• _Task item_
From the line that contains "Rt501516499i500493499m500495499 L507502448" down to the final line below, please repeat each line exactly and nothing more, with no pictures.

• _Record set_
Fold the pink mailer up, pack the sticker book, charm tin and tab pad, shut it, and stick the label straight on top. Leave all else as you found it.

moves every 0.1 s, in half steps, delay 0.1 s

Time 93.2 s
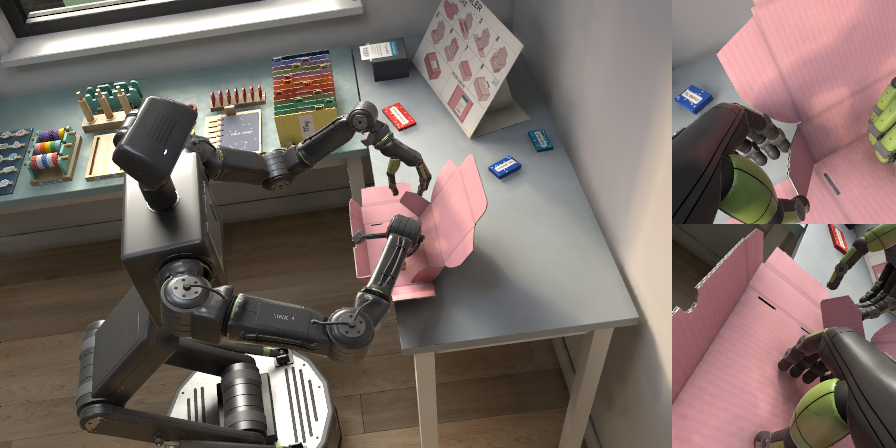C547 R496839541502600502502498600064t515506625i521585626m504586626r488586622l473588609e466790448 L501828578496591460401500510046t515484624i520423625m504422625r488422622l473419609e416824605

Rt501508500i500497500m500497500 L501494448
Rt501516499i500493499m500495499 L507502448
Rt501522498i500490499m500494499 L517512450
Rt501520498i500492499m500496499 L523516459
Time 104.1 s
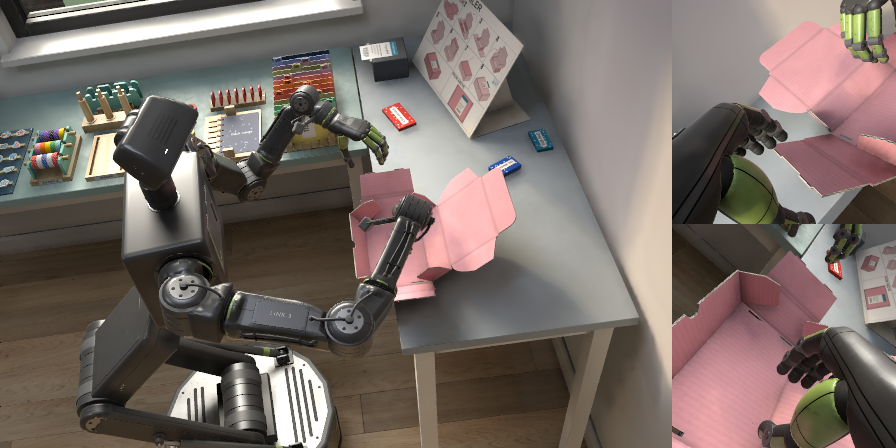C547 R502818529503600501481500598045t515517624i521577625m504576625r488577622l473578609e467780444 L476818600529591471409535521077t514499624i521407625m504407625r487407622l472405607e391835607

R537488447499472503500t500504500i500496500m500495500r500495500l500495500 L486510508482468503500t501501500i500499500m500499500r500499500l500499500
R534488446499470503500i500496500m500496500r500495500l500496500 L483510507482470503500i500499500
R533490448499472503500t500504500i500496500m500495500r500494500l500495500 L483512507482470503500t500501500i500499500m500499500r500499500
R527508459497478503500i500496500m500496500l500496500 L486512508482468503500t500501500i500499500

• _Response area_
Rt501516499i500493499m500495499 L507502448
Rt501522498i500490499m500494499 L517512450
Rt501520498i500492499m500496499 L523516459
Time 104.1 s
C547 R502818529503600501481500598045t515517624i521577625m504576625r488577622l473578609e467780444 L476818600529591471409535521077t514499624i521407625m504407625r487407622l472405607e391835607

R537488447499472503500t500504500i500496500m500495500r500495500l500495500 L486510508482468503500t501501500i500499500m500499500r500499500l500499500
R534488446499470503500i500496500m500496500r500495500l500496500 L483510507482470503500i500499500
R533490448499472503500t500504500i500496500m500495500r500494500l500495500 L483512507482470503500t500501500i500499500m500499500r500499500
R527508459497478503500i500496500m500496500l500496500 L486512508482468503500t500501500i500499500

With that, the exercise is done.